Fédérer les membres qui croient à un journalisme diversifié, curieux et sérieux. Mais aussi favoriser les bons conseils des anciens, et nous permettre le bonheur de nous retrouver entre confrères sans le vivre comme une communion entre «gens bien». Nous ne nous prenons pas au sérieux à titre individuel; nous ne prétendons pas non plus avoir inventé le journalisme, mais préférons les moments de réflexion et de légèreté. Notre association délivre cependant des cartes de presse au même titre qu’impressum, sur la base de critères similaires.

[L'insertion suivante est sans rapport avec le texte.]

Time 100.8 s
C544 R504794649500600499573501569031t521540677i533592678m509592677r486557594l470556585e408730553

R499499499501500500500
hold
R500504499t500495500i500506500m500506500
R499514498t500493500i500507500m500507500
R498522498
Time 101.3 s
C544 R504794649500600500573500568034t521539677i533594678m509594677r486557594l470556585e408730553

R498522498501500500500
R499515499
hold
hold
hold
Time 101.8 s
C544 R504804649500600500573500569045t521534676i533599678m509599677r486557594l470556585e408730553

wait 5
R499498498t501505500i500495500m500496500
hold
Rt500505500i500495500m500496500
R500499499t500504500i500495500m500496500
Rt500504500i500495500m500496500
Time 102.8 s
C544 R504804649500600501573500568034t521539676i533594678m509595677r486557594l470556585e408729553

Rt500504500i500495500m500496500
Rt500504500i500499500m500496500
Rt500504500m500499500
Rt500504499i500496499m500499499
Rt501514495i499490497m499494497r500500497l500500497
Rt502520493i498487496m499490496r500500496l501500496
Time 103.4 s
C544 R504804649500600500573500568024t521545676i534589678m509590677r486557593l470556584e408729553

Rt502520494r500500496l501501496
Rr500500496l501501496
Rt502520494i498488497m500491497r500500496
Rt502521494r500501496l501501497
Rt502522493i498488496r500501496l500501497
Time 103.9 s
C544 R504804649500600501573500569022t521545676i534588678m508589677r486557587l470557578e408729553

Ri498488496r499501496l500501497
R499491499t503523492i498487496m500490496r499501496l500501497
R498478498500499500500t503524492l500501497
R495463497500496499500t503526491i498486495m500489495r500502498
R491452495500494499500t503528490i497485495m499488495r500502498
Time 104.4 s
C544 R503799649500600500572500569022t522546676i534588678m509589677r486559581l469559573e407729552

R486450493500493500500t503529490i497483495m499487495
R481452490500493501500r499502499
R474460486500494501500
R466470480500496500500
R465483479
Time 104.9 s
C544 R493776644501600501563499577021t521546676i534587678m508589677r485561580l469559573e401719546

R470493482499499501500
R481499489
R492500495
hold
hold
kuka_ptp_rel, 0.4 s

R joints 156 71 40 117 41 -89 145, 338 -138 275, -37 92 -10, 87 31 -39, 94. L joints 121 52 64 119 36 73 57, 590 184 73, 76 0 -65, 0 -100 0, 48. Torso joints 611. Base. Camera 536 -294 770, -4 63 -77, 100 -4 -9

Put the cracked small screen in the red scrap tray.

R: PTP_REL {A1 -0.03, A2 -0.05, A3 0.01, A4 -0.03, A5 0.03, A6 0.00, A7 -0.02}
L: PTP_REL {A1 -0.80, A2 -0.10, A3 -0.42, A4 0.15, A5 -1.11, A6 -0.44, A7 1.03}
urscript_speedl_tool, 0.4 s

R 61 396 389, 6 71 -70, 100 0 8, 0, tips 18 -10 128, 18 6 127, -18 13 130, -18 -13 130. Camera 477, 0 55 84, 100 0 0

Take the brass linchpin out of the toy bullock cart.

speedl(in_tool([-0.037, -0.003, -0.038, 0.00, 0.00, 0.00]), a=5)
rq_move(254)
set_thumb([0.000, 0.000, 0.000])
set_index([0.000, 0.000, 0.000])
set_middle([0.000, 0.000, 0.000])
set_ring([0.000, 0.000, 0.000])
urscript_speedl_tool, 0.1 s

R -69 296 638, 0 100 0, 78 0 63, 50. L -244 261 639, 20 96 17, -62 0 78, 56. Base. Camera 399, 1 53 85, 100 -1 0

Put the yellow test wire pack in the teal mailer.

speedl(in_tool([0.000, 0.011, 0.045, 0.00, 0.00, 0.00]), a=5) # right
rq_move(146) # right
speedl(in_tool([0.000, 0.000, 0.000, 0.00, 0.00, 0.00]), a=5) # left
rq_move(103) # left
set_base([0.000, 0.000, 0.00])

Vous jugez vraiment qu’il n’y a pas de diversité dans notre métier?

Si, il y en a. Il y a même beaucoup plus de journalistes originaux que l’on croit. On en trouve dans tous les titres. Mais ils se sentent plutôt seuls à l’interne. De façon générale, les rédactions sont absorbées dans des modes, du prêt-à-penser et des façons de travailler qui se transforment en une forme de conformisme. Certains professeurs d’université ou artistes me partagent du reste le même genre de constats, et une impression de solitude les concernant, qui me préoccupe.

Vous-même, on ne peut pas dire que vous soyez ostracisé: vous êtes partout, et même à la télévision sur Léman Bleu…

Mais je ne me plains pas du tout, c’est autre chose que je dis. Je ne parle pas de moi, mais de l’état global du journalisme dans notre coin de pays et de l’évolution de cette vocation. Dans les grands médias, il n’y a plus beaucoup de «personnalités», à l’inverse de ce que l’on connaissait naguère. Et ce n’est pas parce que des démarches isolées comme celles du Regard Libre, de Bon pour la tête ou du Peuple existent et vont grandissant que cela signifie pour autant qu’il y a un équilibre. Mais qui sait, ça peut changer!

Vous êtes certes ouvertement de droite, mais très prudent sur les thèmes de société qui fâchent. C’est du calcul, de votre part?

Je ne me considère pas comme prudent, donc non il n’y a pas de calcul. Être nuancé, en revanche, est une question d’hygiène intellectuelle. Le récent essai de Jean Birnbaum, Le Courage de la nuance, m’a beaucoup parlé. Si une chose est vraie mais pas sexy, il faut la dire telle qu’elle est. Je ne cherche pas la polémique pour la polémique, mais dire la vérité ou exprimer des opinions implique parfois de créer des débats vifs; cela fait partie de notre métier.

En quoi la droite progressiste que vous incarnez diffère-t-elle réellement de la pensée de gauche, omniprésente dans les médias?

Il ne faut pas prendre le terme de progressiste au sens où on l’entend habituellement. On veut tous que demain soit meilleur qu’aujourd’hui et que l’on évolue vers une société meilleure. Pour certains, conservateurs ou même réactionnaires, cela passe par la préservation, voire par un retour à certaines idées ou pratiques. Revenir à une certaine autorité à l’école, par exemple, me semblerait certainement être un progrès.

Le Regard Libre a une ligne assez intellectuelle. C’est le bon pari pour remettre des idées de droite sur le devant de la scène?

Non (rires). Ce n’est pas suffisant, évidemment, et s’il n’y avait que nous, nous ne toucherions pas tout le monde. Notez que nous ne sommes pas contre la presse classique, mais que nous existons de façon complémentaire à cette dernière. Du reste, notre objectif est moins d’apporter des idées de droite dans l’opinion que de proposer des débats pluralistes, rendus difficiles par le wokisme ambiant, miroir du puritanisme américain.

Comment vous situez-vous par rapport à l’héritage chrétien, cher à nos lecteurs?

Je ne suis pas étranger à l’héritage libéral, et je pense que ce n’est pas par hasard si celui-ci a pu se développer au sein de la partie du monde qui était chrétienne. Le christianisme a placé l’être humain au centre des préoccupations politiques et c’est une des influences évidentes du libéralisme, avec les traditions grecque et romaine. Les penseurs des Lumières avaient beau être contre les institutions religieuses, ils n’en étaient pas moins chrétiens de culture.